Conclusions and Future Directions
A commitment to some model of an intelligence analysis process is necessary
if we are to provide a computerized agent with knowledge about what steps make
up the correct intelligence analysis process. Ideally, the intelligence
provider would be able to customize this model, to a certain extent, in order to
meet his/her needs. A tool called POINT (Problem Organization INtelligence Tool)
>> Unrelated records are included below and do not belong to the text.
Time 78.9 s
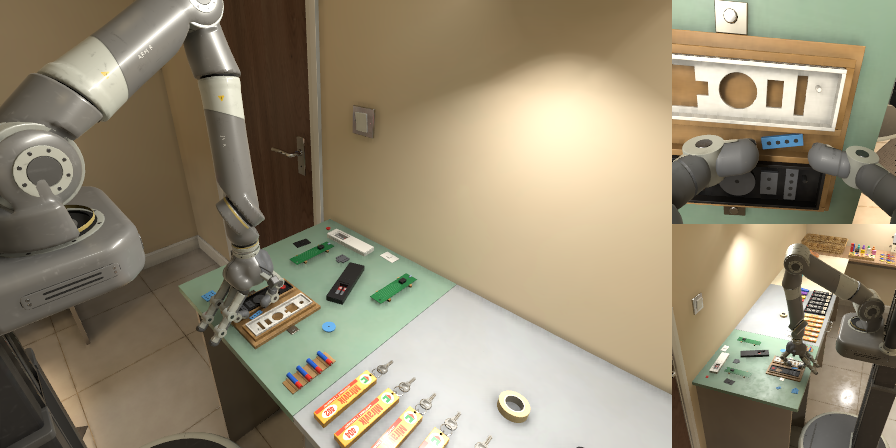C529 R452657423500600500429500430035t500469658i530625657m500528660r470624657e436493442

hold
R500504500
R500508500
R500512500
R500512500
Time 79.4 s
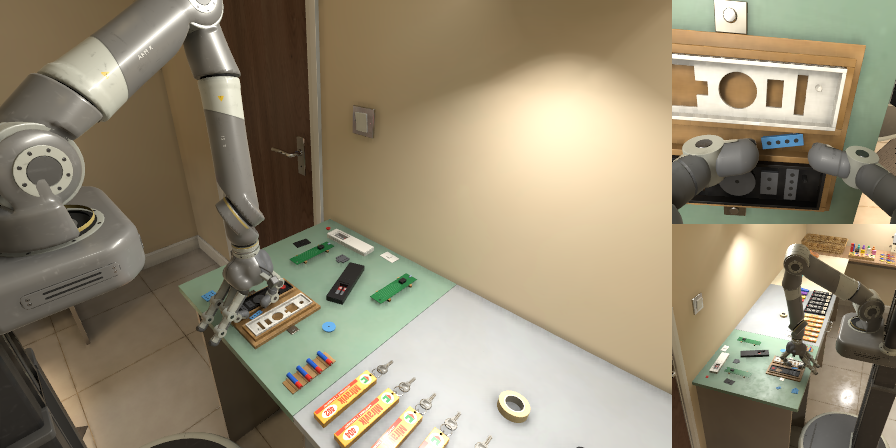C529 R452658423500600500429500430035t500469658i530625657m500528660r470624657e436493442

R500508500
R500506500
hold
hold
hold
has already been developed by the authors, using Visual Basic and MS-Access, to
encode this model presented. This tool, and the encoded model, is now being
tested and evaluated by analysts in the Federal Bureau of Investigation
(FBI).
The most challenging issue concerns defining where within the intelligence
analysis process the agent can provide valuable assistance to the intelligence
provider. The terms and artifacts introduced by this model provide a means to
characterize instances of intelligence operations. For example, as the
intelligence provider creates the information requirements, an agent could
compare terms contained in this artifact with terms contained in the information
requirements evaluations of previous operations. By then identifying the
information zones that were necessary to access and identifying the sources that
yielded relevant information, the agent could suggest useful advice about which
intelligence mode to enter or what the cost of acquiring certain information
might be. It could also take the initiative to retrieve information from sources
that have been useful in the past, and hence, save the intelligence provider's
time.
Another possibility is that, during the analysis phase, an agent could notify
the user when a certain likely hypothesis relies on an important piece of
evidence that is either an assumption or that comes from a source that has been
unreliable in the past. We are exploring text mining and case-based reasoning
further to possibly help in these areas.
Hopefully, more opportunities like those mentioned above will become apparent
as we proceed to consider the intelligence analysis process as a collaboration
between an intelligence provider, an agent, and the system (the model).